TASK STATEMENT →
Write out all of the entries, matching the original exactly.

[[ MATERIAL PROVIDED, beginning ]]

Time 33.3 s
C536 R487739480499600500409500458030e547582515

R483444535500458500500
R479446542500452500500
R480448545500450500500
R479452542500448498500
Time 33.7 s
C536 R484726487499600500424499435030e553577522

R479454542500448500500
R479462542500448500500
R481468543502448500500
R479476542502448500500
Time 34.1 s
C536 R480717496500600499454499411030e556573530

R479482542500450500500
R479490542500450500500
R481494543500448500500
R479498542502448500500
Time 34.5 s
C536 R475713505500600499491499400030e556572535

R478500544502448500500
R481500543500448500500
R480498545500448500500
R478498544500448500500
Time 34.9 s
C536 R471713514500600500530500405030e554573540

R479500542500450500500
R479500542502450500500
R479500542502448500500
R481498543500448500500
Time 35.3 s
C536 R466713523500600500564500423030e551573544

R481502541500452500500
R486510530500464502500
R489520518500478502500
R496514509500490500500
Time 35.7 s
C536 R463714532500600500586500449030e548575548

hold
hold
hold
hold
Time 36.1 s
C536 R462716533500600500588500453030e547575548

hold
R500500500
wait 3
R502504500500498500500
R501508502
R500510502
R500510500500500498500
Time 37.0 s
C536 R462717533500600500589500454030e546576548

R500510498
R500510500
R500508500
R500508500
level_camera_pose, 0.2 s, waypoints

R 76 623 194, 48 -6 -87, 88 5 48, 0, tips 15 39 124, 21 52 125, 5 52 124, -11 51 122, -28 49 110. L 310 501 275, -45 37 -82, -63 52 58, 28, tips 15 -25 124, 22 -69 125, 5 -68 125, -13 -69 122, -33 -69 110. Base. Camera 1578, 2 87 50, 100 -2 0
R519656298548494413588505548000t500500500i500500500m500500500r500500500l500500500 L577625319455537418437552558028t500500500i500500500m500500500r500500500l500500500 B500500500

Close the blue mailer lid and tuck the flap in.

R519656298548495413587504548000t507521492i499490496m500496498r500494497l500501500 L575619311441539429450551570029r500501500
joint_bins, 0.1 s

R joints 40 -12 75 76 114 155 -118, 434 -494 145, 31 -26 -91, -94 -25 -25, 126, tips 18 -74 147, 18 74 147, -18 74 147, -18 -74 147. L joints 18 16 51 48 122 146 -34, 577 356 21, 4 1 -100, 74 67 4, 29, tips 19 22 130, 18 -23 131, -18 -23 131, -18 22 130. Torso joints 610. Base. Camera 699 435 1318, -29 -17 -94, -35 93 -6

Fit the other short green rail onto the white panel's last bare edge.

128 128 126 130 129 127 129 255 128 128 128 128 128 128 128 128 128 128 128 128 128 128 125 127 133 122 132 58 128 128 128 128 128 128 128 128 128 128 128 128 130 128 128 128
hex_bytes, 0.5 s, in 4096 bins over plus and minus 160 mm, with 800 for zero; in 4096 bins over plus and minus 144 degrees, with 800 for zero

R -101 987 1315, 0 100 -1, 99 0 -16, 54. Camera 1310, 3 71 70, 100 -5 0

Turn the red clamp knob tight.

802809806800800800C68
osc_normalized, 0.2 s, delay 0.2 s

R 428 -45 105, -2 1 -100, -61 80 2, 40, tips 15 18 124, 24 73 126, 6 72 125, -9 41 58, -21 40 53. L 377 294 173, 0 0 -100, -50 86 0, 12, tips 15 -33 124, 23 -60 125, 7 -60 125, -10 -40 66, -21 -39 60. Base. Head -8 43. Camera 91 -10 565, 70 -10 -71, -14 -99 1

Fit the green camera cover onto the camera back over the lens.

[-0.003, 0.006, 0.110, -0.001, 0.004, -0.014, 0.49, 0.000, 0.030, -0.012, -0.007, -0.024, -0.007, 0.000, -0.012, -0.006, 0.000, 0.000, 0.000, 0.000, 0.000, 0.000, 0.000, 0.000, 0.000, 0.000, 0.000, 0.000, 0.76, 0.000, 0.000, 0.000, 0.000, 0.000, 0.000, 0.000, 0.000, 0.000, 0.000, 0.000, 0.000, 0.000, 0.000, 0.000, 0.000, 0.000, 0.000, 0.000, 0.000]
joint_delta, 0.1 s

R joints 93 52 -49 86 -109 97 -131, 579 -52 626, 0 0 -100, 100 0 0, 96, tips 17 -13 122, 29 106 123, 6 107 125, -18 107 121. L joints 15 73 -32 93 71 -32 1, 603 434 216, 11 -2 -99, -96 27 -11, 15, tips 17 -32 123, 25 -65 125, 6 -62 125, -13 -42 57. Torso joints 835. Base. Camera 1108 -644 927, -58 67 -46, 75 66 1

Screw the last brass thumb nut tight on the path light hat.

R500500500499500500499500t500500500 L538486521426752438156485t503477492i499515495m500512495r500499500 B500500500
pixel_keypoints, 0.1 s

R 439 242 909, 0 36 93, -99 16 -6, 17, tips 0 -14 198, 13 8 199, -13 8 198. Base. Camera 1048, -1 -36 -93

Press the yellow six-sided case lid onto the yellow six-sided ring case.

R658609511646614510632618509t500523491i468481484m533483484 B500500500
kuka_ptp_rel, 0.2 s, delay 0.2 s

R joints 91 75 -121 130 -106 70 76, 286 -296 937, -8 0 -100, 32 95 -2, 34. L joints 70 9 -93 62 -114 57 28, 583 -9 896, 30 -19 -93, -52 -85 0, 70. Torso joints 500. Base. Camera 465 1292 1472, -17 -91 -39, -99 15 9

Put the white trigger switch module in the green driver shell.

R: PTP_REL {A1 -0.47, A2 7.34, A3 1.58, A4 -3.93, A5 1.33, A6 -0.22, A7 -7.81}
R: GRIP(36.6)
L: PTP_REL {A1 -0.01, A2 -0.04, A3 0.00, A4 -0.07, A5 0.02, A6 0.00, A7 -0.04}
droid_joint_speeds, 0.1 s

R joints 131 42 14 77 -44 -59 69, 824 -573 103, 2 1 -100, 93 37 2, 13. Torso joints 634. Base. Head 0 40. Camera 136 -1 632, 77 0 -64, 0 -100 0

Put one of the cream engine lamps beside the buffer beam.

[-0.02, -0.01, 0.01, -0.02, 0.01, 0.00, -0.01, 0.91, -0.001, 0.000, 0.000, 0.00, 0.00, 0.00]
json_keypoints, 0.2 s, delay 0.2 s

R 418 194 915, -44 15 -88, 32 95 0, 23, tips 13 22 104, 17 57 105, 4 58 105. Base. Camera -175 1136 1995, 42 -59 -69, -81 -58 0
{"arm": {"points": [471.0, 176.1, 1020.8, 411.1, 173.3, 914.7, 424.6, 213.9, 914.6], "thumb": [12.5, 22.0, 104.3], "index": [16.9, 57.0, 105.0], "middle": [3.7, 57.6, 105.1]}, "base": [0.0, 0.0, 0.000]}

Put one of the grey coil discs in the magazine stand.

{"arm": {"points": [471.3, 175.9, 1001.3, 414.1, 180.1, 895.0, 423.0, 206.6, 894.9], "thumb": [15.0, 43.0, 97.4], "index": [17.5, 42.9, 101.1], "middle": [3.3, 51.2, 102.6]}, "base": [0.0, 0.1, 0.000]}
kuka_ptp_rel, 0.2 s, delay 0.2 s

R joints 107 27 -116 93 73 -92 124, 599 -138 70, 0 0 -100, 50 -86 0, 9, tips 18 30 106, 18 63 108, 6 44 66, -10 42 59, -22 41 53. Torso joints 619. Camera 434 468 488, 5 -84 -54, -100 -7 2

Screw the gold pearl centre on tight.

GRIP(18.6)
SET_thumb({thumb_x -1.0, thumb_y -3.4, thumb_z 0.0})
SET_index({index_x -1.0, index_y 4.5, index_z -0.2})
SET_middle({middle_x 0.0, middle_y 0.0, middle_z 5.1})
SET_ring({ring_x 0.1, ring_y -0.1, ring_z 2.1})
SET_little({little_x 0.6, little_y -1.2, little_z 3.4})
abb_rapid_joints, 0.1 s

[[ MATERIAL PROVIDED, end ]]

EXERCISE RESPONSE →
Time 33.3 s
C536 R487739480499600500409500458030e547582515

R483444535500458500500
R479446542500452500500
R480448545500450500500
R479452542500448498500
Time 33.7 s
C536 R484726487499600500424499435030e553577522

R479454542500448500500
R479462542500448500500
R481468543502448500500
R479476542502448500500
Time 34.1 s
C536 R480717496500600499454499411030e556573530

R479482542500450500500
R479490542500450500500
R481494543500448500500
R479498542502448500500
Time 34.5 s
C536 R475713505500600499491499400030e556572535

R478500544502448500500
R481500543500448500500
R480498545500448500500
R478498544500448500500
Time 34.9 s
C536 R471713514500600500530500405030e554573540

R479500542500450500500
R479500542502450500500
R479500542502448500500
R481498543500448500500
Time 35.3 s
C536 R466713523500600500564500423030e551573544

R481502541500452500500
R486510530500464502500
R489520518500478502500
R496514509500490500500
Time 35.7 s
C536 R463714532500600500586500449030e548575548

hold
hold
hold
hold
Time 36.1 s
C536 R462716533500600500588500453030e547575548

hold
R500500500
wait 3
R502504500500498500500
R501508502
R500510502
R500510500500500498500
Time 37.0 s
C536 R462717533500600500589500454030e546576548

R500510498
R500510500
R500508500
R500508500
level_camera_pose, 0.2 s, waypoints

R 76 623 194, 48 -6 -87, 88 5 48, 0, tips 15 39 124, 21 52 125, 5 52 124, -11 51 122, -28 49 110. L 310 501 275, -45 37 -82, -63 52 58, 28, tips 15 -25 124, 22 -69 125, 5 -68 125, -13 -69 122, -33 -69 110. Base. Camera 1578, 2 87 50, 100 -2 0
R519656298548494413588505548000t500500500i500500500m500500500r500500500l500500500 L577625319455537418437552558028t500500500i500500500m500500500r500500500l500500500 B500500500

Close the blue mailer lid and tuck the flap in.

R519656298548495413587504548000t507521492i499490496m500496498r500494497l500501500 L575619311441539429450551570029r500501500
joint_bins, 0.1 s

R joints 40 -12 75 76 114 155 -118, 434 -494 145, 31 -26 -91, -94 -25 -25, 126, tips 18 -74 147, 18 74 147, -18 74 147, -18 -74 147. L joints 18 16 51 48 122 146 -34, 577 356 21, 4 1 -100, 74 67 4, 29, tips 19 22 130, 18 -23 131, -18 -23 131, -18 22 130. Torso joints 610. Base. Camera 699 435 1318, -29 -17 -94, -35 93 -6

Fit the other short green rail onto the white panel's last bare edge.

128 128 126 130 129 127 129 255 128 128 128 128 128 128 128 128 128 128 128 128 128 128 125 127 133 122 132 58 128 128 128 128 128 128 128 128 128 128 128 128 130 128 128 128
hex_bytes, 0.5 s, in 4096 bins over plus and minus 160 mm, with 800 for zero; in 4096 bins over plus and minus 144 degrees, with 800 for zero

R -101 987 1315, 0 100 -1, 99 0 -16, 54. Camera 1310, 3 71 70, 100 -5 0

Turn the red clamp knob tight.

802809806800800800C68
osc_normalized, 0.2 s, delay 0.2 s

R 428 -45 105, -2 1 -100, -61 80 2, 40, tips 15 18 124, 24 73 126, 6 72 125, -9 41 58, -21 40 53. L 377 294 173, 0 0 -100, -50 86 0, 12, tips 15 -33 124, 23 -60 125, 7 -60 125, -10 -40 66, -21 -39 60. Base. Head -8 43. Camera 91 -10 565, 70 -10 -71, -14 -99 1

Fit the green camera cover onto the camera back over the lens.

[-0.003, 0.006, 0.110, -0.001, 0.004, -0.014, 0.49, 0.000, 0.030, -0.012, -0.007, -0.024, -0.007, 0.000, -0.012, -0.006, 0.000, 0.000, 0.000, 0.000, 0.000, 0.000, 0.000, 0.000, 0.000, 0.000, 0.000, 0.000, 0.76, 0.000, 0.000, 0.000, 0.000, 0.000, 0.000, 0.000, 0.000, 0.000, 0.000, 0.000, 0.000, 0.000, 0.000, 0.000, 0.000, 0.000, 0.000, 0.000, 0.000]
joint_delta, 0.1 s

R joints 93 52 -49 86 -109 97 -131, 579 -52 626, 0 0 -100, 100 0 0, 96, tips 17 -13 122, 29 106 123, 6 107 125, -18 107 121. L joints 15 73 -32 93 71 -32 1, 603 434 216, 11 -2 -99, -96 27 -11, 15, tips 17 -32 123, 25 -65 125, 6 -62 125, -13 -42 57. Torso joints 835. Base. Camera 1108 -644 927, -58 67 -46, 75 66 1

Screw the last brass thumb nut tight on the path light hat.

R500500500499500500499500t500500500 L538486521426752438156485t503477492i499515495m500512495r500499500 B500500500
pixel_keypoints, 0.1 s

R 439 242 909, 0 36 93, -99 16 -6, 17, tips 0 -14 198, 13 8 199, -13 8 198. Base. Camera 1048, -1 -36 -93

Press the yellow six-sided case lid onto the yellow six-sided ring case.

R658609511646614510632618509t500523491i468481484m533483484 B500500500
kuka_ptp_rel, 0.2 s, delay 0.2 s

R joints 91 75 -121 130 -106 70 76, 286 -296 937, -8 0 -100, 32 95 -2, 34. L joints 70 9 -93 62 -114 57 28, 583 -9 896, 30 -19 -93, -52 -85 0, 70. Torso joints 500. Base. Camera 465 1292 1472, -17 -91 -39, -99 15 9

Put the white trigger switch module in the green driver shell.

R: PTP_REL {A1 -0.47, A2 7.34, A3 1.58, A4 -3.93, A5 1.33, A6 -0.22, A7 -7.81}
R: GRIP(36.6)
L: PTP_REL {A1 -0.01, A2 -0.04, A3 0.00, A4 -0.07, A5 0.02, A6 0.00, A7 -0.04}
droid_joint_speeds, 0.1 s

R joints 131 42 14 77 -44 -59 69, 824 -573 103, 2 1 -100, 93 37 2, 13. Torso joints 634. Base. Head 0 40. Camera 136 -1 632, 77 0 -64, 0 -100 0

Put one of the cream engine lamps beside the buffer beam.

[-0.02, -0.01, 0.01, -0.02, 0.01, 0.00, -0.01, 0.91, -0.001, 0.000, 0.000, 0.00, 0.00, 0.00]
json_keypoints, 0.2 s, delay 0.2 s

R 418 194 915, -44 15 -88, 32 95 0, 23, tips 13 22 104, 17 57 105, 4 58 105. Base. Camera -175 1136 1995, 42 -59 -69, -81 -58 0
{"arm": {"points": [471.0, 176.1, 1020.8, 411.1, 173.3, 914.7, 424.6, 213.9, 914.6], "thumb": [12.5, 22.0, 104.3], "index": [16.9, 57.0, 105.0], "middle": [3.7, 57.6, 105.1]}, "base": [0.0, 0.0, 0.000]}

Put one of the grey coil discs in the magazine stand.

{"arm": {"points": [471.3, 175.9, 1001.3, 414.1, 180.1, 895.0, 423.0, 206.6, 894.9], "thumb": [15.0, 43.0, 97.4], "index": [17.5, 42.9, 101.1], "middle": [3.3, 51.2, 102.6]}, "base": [0.0, 0.1, 0.000]}
kuka_ptp_rel, 0.2 s, delay 0.2 s

R joints 107 27 -116 93 73 -92 124, 599 -138 70, 0 0 -100, 50 -86 0, 9, tips 18 30 106, 18 63 108, 6 44 66, -10 42 59, -22 41 53. Torso joints 619. Camera 434 468 488, 5 -84 -54, -100 -7 2

Screw the gold pearl centre on tight.

GRIP(18.6)
SET_thumb({thumb_x -1.0, thumb_y -3.4, thumb_z 0.0})
SET_index({index_x -1.0, index_y 4.5, index_z -0.2})
SET_middle({middle_x 0.0, middle_y 0.0, middle_z 5.1})
SET_ring({ring_x 0.1, ring_y -0.1, ring_z 2.1})
SET_little({little_x 0.6, little_y -1.2, little_z 3.4})
abb_rapid_joints, 0.1 s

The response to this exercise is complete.